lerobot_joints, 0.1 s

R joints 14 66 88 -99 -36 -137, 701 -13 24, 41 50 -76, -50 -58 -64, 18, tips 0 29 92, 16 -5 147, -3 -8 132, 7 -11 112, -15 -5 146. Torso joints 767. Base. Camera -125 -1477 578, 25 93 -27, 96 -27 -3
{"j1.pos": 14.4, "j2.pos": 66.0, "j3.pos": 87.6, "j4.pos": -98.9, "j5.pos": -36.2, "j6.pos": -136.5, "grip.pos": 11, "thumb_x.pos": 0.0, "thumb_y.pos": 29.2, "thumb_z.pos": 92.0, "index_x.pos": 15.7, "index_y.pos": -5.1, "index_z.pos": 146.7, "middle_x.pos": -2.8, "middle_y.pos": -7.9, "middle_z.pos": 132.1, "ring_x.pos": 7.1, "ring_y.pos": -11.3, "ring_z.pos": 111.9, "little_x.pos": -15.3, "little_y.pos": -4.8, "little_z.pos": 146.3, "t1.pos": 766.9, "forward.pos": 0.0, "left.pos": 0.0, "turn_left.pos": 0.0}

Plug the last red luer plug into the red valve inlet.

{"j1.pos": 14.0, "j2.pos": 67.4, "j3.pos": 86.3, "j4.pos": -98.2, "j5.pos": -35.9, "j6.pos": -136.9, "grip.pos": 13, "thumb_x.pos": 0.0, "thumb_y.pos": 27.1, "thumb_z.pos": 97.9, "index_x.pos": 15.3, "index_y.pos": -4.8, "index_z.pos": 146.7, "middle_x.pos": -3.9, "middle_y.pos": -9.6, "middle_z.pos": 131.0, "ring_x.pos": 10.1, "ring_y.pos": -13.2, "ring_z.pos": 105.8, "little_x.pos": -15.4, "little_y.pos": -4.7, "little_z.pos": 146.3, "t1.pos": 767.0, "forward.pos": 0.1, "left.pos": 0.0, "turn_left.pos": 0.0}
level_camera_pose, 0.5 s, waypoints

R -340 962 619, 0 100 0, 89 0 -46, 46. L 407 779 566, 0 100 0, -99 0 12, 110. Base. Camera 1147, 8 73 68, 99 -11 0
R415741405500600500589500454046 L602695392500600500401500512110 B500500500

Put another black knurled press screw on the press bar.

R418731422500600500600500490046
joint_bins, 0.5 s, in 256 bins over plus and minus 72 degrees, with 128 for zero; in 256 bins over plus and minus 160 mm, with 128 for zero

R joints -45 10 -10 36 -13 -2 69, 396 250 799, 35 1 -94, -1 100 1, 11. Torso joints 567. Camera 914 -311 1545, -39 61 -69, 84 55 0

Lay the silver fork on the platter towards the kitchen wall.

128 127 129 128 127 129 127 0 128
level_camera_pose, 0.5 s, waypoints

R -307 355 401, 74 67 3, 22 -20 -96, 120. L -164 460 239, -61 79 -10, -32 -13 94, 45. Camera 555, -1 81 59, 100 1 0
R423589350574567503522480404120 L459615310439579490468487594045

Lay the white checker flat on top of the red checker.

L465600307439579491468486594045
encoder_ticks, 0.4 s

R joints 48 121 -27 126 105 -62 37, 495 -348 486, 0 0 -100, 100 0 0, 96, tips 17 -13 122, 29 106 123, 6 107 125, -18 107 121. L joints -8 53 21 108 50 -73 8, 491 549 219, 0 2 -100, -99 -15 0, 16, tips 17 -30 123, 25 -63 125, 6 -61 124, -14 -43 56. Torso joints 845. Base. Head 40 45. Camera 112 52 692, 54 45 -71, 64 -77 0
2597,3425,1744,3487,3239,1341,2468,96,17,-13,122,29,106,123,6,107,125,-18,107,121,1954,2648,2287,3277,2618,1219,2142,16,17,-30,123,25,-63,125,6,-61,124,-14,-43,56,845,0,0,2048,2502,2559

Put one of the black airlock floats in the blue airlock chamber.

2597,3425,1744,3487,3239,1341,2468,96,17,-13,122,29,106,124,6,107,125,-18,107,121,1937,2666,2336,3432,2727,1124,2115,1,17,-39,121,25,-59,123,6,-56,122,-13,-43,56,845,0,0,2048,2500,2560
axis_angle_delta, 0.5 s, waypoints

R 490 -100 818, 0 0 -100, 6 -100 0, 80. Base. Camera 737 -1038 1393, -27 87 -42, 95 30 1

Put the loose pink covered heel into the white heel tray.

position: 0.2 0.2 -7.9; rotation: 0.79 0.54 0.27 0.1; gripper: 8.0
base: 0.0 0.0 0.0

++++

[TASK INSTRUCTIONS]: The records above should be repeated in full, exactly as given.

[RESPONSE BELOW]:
lerobot_joints, 0.1 s

R joints 14 66 88 -99 -36 -137, 701 -13 24, 41 50 -76, -50 -58 -64, 18, tips 0 29 92, 16 -5 147, -3 -8 132, 7 -11 112, -15 -5 146. Torso joints 767. Base. Camera -125 -1477 578, 25 93 -27, 96 -27 -3
{"j1.pos": 14.4, "j2.pos": 66.0, "j3.pos": 87.6, "j4.pos": -98.9, "j5.pos": -36.2, "j6.pos": -136.5, "grip.pos": 11, "thumb_x.pos": 0.0, "thumb_y.pos": 29.2, "thumb_z.pos": 92.0, "index_x.pos": 15.7, "index_y.pos": -5.1, "index_z.pos": 146.7, "middle_x.pos": -2.8, "middle_y.pos": -7.9, "middle_z.pos": 132.1, "ring_x.pos": 7.1, "ring_y.pos": -11.3, "ring_z.pos": 111.9, "little_x.pos": -15.3, "little_y.pos": -4.8, "little_z.pos": 146.3, "t1.pos": 766.9, "forward.pos": 0.0, "left.pos": 0.0, "turn_left.pos": 0.0}

Plug the last red luer plug into the red valve inlet.

{"j1.pos": 14.0, "j2.pos": 67.4, "j3.pos": 86.3, "j4.pos": -98.2, "j5.pos": -35.9, "j6.pos": -136.9, "grip.pos": 13, "thumb_x.pos": 0.0, "thumb_y.pos": 27.1, "thumb_z.pos": 97.9, "index_x.pos": 15.3, "index_y.pos": -4.8, "index_z.pos": 146.7, "middle_x.pos": -3.9, "middle_y.pos": -9.6, "middle_z.pos": 131.0, "ring_x.pos": 10.1, "ring_y.pos": -13.2, "ring_z.pos": 105.8, "little_x.pos": -15.4, "little_y.pos": -4.7, "little_z.pos": 146.3, "t1.pos": 767.0, "forward.pos": 0.1, "left.pos": 0.0, "turn_left.pos": 0.0}
level_camera_pose, 0.5 s, waypoints

R -340 962 619, 0 100 0, 89 0 -46, 46. L 407 779 566, 0 100 0, -99 0 12, 110. Base. Camera 1147, 8 73 68, 99 -11 0
R415741405500600500589500454046 L602695392500600500401500512110 B500500500

Put another black knurled press screw on the press bar.

R418731422500600500600500490046
joint_bins, 0.5 s, in 256 bins over plus and minus 72 degrees, with 128 for zero; in 256 bins over plus and minus 160 mm, with 128 for zero

R joints -45 10 -10 36 -13 -2 69, 396 250 799, 35 1 -94, -1 100 1, 11. Torso joints 567. Camera 914 -311 1545, -39 61 -69, 84 55 0

Lay the silver fork on the platter towards the kitchen wall.

128 127 129 128 127 129 127 0 128
level_camera_pose, 0.5 s, waypoints

R -307 355 401, 74 67 3, 22 -20 -96, 120. L -164 460 239, -61 79 -10, -32 -13 94, 45. Camera 555, -1 81 59, 100 1 0
R423589350574567503522480404120 L459615310439579490468487594045

Lay the white checker flat on top of the red checker.

L465600307439579491468486594045
encoder_ticks, 0.4 s

R joints 48 121 -27 126 105 -62 37, 495 -348 486, 0 0 -100, 100 0 0, 96, tips 17 -13 122, 29 106 123, 6 107 125, -18 107 121. L joints -8 53 21 108 50 -73 8, 491 549 219, 0 2 -100, -99 -15 0, 16, tips 17 -30 123, 25 -63 125, 6 -61 124, -14 -43 56. Torso joints 845. Base. Head 40 45. Camera 112 52 692, 54 45 -71, 64 -77 0
2597,3425,1744,3487,3239,1341,2468,96,17,-13,122,29,106,123,6,107,125,-18,107,121,1954,2648,2287,3277,2618,1219,2142,16,17,-30,123,25,-63,125,6,-61,124,-14,-43,56,845,0,0,2048,2502,2559

Put one of the black airlock floats in the blue airlock chamber.

2597,3425,1744,3487,3239,1341,2468,96,17,-13,122,29,106,124,6,107,125,-18,107,121,1937,2666,2336,3432,2727,1124,2115,1,17,-39,121,25,-59,123,6,-56,122,-13,-43,56,845,0,0,2048,2500,2560
axis_angle_delta, 0.5 s, waypoints

R 490 -100 818, 0 0 -100, 6 -100 0, 80. Base. Camera 737 -1038 1393, -27 87 -42, 95 30 1

Put the loose pink covered heel into the white heel tray.

position: 0.2 0.2 -7.9; rotation: 0.79 0.54 0.27 0.1; gripper: 8.0
base: 0.0 0.0 0.0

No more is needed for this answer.